BlackRock was supposed to say something about currency beta and whether active or passive investing in currency matters. I just shake my head whenever somebody uses beta to measure anything other than a single security that belongs to a broad index. IMHO anyone who uses active strategies in currency is merely gambling, not investing. Currency is cash, and cash is for passive holdings until it finds an active use in some other asset.
A bunch of panels discussed BRIC currencies, ECB policies, and electronic trading platforms. Folks, I've discussed all of those things on my blog and no so-called "expert" can hold a candle to my level of thinking. I haven't blogged about swap execution facilities (SEFs) but I don't use them. I suspect that the wide use of SEFs will eventually reduce the alpha that active currency managers can generate by allowing more traders to arbitrage away pricing anomalies. It will be just like Reg D destroying the alpha available to managed futures traders. Kiss those big bonuses goodbye, quants.
The Indian rupee (INR) has done badly this year. No kidding. Quants need to stop trying to day-trade this currency and start looking at India's macroeconomic fundamentals. India's central bank is considering radical plans to play games with its gold reserves in an attempt to stabilize the rupee and India's current account deficits. Raising short-term interest rates is the right thing to do. You'd think quants would see that as a buy-and-hold opportunity, but quants don't think that way.
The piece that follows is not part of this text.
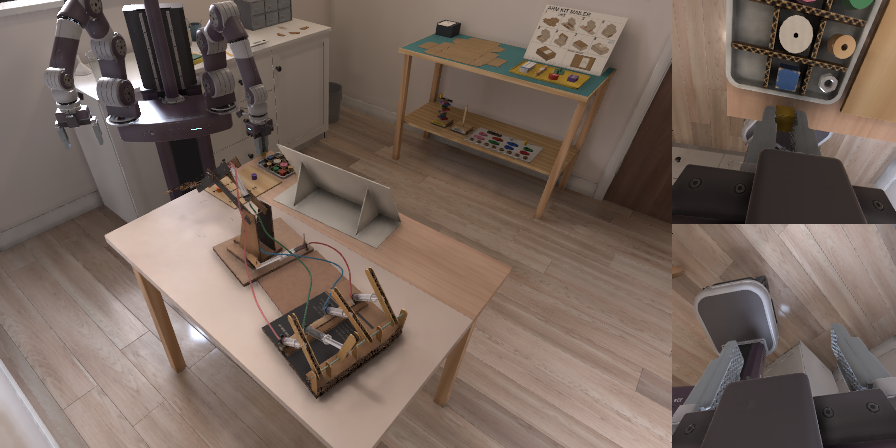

One speaker showed an interest in discussing emerging market currencies as an inflation hedge. I've discussed that on my blog but I only like currencies from countries with low debt-to-GDP ratios and a strong rule of law. Throwing emerging currencies into the mix just won't do it for me. You'll end up owning currencies from Argentina, Venezuela, and other places where demagogues confiscate wealth and hyperinflate the economy. No thanks. I would have been squirming in my seat if I had to listen to a formal talk on the glory of EM currencies.
The one topic I might have liked would have been currencies as alternatives to bonds. My currency ETFs are paying me a better yield than my US dollar cash holdings. Like I said above, only low debts and strong rule of law matter in finding currencies to use as hedges or income alternatives. Once hyperinflation destroys the US dollar, my currency ETFs will enable me to buy US dollar assets cheaply. Currency is cash, and foreign currency in a hyperinflated economy enables wealth accumulation.
This FX Invest West Coast conference is still in progress as I'm writing this article. I didn't miss much besides free food and coffee. It may be just as well that I sit this conference out if they can't have me as a speaker. I would probably offend everyone in the room with my strongly held belief in the limited portfolio role for currency strategies. Currency is cash, and cash is productive in only limited ways: investing in assets or paying expenses. Currency can also hedge cash exposures but those exposures must be committed to something serious. I have lots of cash sitting in my portfolio because not many assets in the capital markets are attractively priced and I have very few expenses to pay. I'm too cheap and too smart to be of use to many of the numbskulls in the professional currency investing circuit. It's their loss and they'll never know it.